Another ethical issue of health promotion evaluation stems from the fact that, often, health promotion evaluations take up health promotion principles. In fact, many authors believe that health promotion evaluations should integrate health promotion principles of action, such as participation, empowerment, and concerns for social justice and equity (Rootman et al., 2001). From this perspective, health promotion evaluation implies a procedural normative ethics (ethics of the means) , where evaluation is itself ‘health promoting’ .
This is a table adapted from Rootman et al. book (2001), presenting the principles of action to be fostered in health promotion interventions and evaluations.
Lets take an example to concretise this : This is an example of an evaluation integrating health promotion principles of participation, empowerment, intersectorality and relevance. The example consists in the evaluation of a professional development program in health promotion. This evaluation was aiming to support and guide the program’s implementation process. Both the evaluator and the project team were mindful of integrating health promotion principles into the evaluation. In this example, the evaluation was designed in a way to include the program designer team into the evaluative process (participation) and enable reflexive processes that foster the interventionists’ ability to assimilate the knowledge produced by the evaluation (empowerment). In addition, the evaluative process was anchored in a multitude of disciplines and relied on a variety of information-gathering techniques (multidisciplinarity/intersectorality). The evaluation also took into account the complex, adaptive nature of the program (relevance).
This kind of evaluation build on procedural ethics, ensuring that the process of evaluation is itself ethical from a health promotion standpoint. Integrating health promotion principles and values in evaluation can be done by involving stakeholders into the evaluative process, giving a voice to the more disadvantaged, allowing them to develop capacities related to evaluation and evaluating the intervention’s effects from an equity standpoint.

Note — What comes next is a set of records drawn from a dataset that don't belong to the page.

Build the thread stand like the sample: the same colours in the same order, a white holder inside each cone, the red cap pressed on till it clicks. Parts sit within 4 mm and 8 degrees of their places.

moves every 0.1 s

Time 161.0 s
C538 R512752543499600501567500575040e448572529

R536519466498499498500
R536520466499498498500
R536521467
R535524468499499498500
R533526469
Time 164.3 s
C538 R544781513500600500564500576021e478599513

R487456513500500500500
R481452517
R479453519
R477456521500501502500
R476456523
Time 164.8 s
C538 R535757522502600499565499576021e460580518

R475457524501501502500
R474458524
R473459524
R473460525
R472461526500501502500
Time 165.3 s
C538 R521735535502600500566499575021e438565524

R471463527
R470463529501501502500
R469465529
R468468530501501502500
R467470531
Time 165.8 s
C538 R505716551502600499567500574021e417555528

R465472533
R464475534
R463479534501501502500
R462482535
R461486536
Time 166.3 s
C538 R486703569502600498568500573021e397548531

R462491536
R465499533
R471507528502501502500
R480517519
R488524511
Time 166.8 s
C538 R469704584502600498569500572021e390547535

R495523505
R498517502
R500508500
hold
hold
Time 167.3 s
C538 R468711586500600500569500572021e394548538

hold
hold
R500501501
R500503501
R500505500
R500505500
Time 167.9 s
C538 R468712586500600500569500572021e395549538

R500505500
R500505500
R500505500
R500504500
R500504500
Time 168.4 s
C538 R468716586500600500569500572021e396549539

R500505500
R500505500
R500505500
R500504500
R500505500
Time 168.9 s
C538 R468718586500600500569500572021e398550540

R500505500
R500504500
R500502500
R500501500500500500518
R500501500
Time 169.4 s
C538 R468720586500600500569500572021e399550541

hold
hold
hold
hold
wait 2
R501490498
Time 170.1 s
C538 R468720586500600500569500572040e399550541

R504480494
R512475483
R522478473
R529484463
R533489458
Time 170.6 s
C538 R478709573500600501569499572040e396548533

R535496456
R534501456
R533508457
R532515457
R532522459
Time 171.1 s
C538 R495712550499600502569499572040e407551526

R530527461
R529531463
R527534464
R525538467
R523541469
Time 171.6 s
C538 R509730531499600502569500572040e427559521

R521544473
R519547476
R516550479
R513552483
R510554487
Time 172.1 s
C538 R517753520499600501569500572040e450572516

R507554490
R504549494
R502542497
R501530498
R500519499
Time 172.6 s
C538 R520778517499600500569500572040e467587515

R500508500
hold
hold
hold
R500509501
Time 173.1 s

Although this ensure the evaluation’s procedural ethics (ethics of the means – but again from a normative standpoint), it can’t avoid the necessity of ethically assess the content of the interventions.
The argument of this presentation can be synthesized as follows: because of its normative nature, health promotion needs to be ethically assessed; evaluation is often considered an opportunity to do so; but evaluation in health promotion is itself normative. In each of the cases presented, health promotion evaluation remains caught in its own normative rhetoric, either by adopting formal normative ethics to judge health promotion interventions on the basis of their own criteria or a procedural normative ethics by adopting health promotion agenda and principles for conducting the evaluation. These two issues can be conceived as resulting from a confusion about what should be a foundational framework for ethics in health promotion.
This presentation opens the door to some reflections: Does ethics in health promotion evaluation have to be rooted in the values and moral principles of the field or in an overarching and socially shared philosophy? We can also ask what kind of evaluation is responsible for ethics assessment in health promotion? Is it the role of program evaluation or should it be promoted by more specific type of evaluation?